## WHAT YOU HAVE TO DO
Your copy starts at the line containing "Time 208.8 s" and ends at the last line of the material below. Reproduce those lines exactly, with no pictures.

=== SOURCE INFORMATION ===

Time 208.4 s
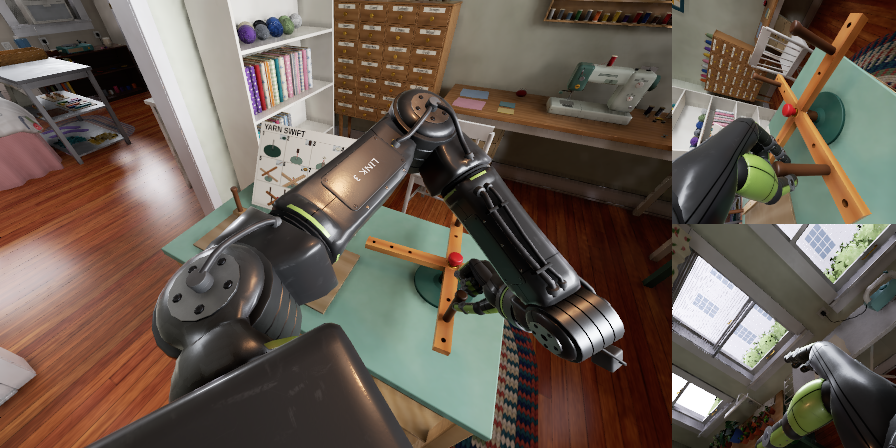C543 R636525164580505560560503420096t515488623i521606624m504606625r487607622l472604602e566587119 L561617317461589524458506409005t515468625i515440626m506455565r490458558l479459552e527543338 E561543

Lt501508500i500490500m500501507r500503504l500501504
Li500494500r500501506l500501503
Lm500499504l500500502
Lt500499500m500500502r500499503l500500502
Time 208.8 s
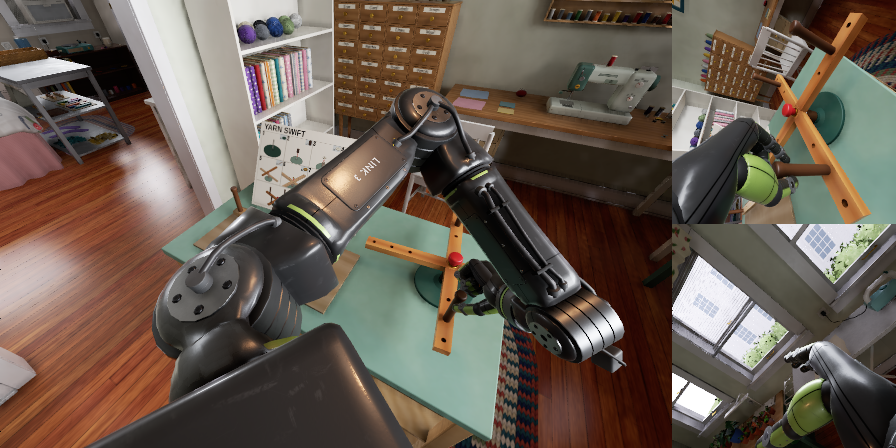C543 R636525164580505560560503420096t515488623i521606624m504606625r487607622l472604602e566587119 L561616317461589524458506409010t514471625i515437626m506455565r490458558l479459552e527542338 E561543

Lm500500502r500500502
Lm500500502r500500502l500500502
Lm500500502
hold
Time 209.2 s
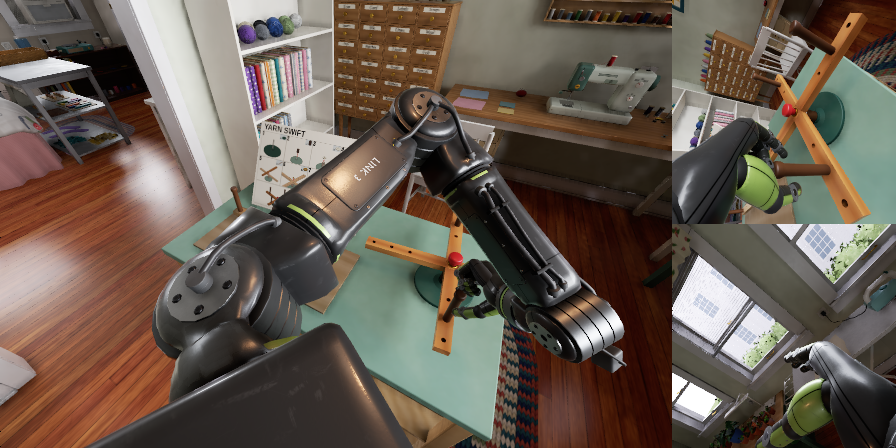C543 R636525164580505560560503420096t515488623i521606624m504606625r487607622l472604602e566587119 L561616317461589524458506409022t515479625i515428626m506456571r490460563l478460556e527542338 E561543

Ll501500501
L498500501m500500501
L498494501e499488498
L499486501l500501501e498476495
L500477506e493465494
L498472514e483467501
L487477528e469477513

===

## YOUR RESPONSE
Time 208.8 s
C543 R636525164580505560560503420096t515488623i521606624m504606625r487607622l472604602e566587119 L561616317461589524458506409010t514471625i515437626m506455565r490458558l479459552e527542338 E561543

Lm500500502r500500502
Lm500500502r500500502l500500502
Lm500500502
hold
Time 209.2 s
C543 R636525164580505560560503420096t515488623i521606624m504606625r487607622l472604602e566587119 L561616317461589524458506409022t515479625i515428626m506456571r490460563l478460556e527542338 E561543

Ll501500501
L498500501m500500501
L498494501e499488498
L499486501l500501501e498476495
L500477506e493465494
L498472514e483467501
L487477528e469477513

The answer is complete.